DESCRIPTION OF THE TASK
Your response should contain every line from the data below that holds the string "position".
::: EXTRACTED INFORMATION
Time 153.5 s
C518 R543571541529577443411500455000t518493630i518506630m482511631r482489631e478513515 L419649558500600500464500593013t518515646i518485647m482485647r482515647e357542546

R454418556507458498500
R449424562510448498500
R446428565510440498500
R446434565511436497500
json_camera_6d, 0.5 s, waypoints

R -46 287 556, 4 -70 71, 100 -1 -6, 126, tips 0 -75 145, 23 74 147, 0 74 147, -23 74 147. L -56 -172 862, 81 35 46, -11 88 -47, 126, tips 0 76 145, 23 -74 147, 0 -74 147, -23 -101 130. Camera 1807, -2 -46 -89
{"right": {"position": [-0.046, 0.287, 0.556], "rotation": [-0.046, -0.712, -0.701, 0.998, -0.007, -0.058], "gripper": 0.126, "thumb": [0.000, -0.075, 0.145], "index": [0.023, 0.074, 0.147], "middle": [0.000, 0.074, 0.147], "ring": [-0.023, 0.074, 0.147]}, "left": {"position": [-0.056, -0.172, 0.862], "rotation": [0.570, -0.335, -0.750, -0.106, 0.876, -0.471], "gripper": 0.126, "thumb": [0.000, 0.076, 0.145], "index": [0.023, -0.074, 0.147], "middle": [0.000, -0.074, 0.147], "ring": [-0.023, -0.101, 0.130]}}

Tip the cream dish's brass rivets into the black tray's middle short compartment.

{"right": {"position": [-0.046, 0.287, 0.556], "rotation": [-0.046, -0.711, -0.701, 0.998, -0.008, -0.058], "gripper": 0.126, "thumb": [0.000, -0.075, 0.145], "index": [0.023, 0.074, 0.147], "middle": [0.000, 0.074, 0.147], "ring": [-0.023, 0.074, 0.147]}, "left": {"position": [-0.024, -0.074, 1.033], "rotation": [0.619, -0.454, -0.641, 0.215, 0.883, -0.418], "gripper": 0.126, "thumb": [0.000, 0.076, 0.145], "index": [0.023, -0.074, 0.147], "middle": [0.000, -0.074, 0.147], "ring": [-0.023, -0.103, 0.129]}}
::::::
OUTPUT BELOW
{"right": {"position": [-0.046, 0.287, 0.556], "rotation": [-0.046, -0.712, -0.701, 0.998, -0.007, -0.058], "gripper": 0.126, "thumb": [0.000, -0.075, 0.145], "index": [0.023, 0.074, 0.147], "middle": [0.000, 0.074, 0.147], "ring": [-0.023, 0.074, 0.147]}, "left": {"position": [-0.056, -0.172, 0.862], "rotation": [0.570, -0.335, -0.750, -0.106, 0.876, -0.471], "gripper": 0.126, "thumb": [0.000, 0.076, 0.145], "index": [0.023, -0.074, 0.147], "middle": [0.000, -0.074, 0.147], "ring": [-0.023, -0.101, 0.130]}}
{"right": {"position": [-0.046, 0.287, 0.556], "rotation": [-0.046, -0.711, -0.701, 0.998, -0.008, -0.058], "gripper": 0.126, "thumb": [0.000, -0.075, 0.145], "index": [0.023, 0.074, 0.147], "middle": [0.000, 0.074, 0.147], "ring": [-0.023, 0.074, 0.147]}, "left": {"position": [-0.024, -0.074, 1.033], "rotation": [0.619, -0.454, -0.641, 0.215, 0.883, -0.418], "gripper": 0.126, "thumb": [0.000, 0.076, 0.145], "index": [0.023, -0.074, 0.147], "middle": [0.000, -0.074, 0.147], "ring": [-0.023, -0.103, 0.129]}}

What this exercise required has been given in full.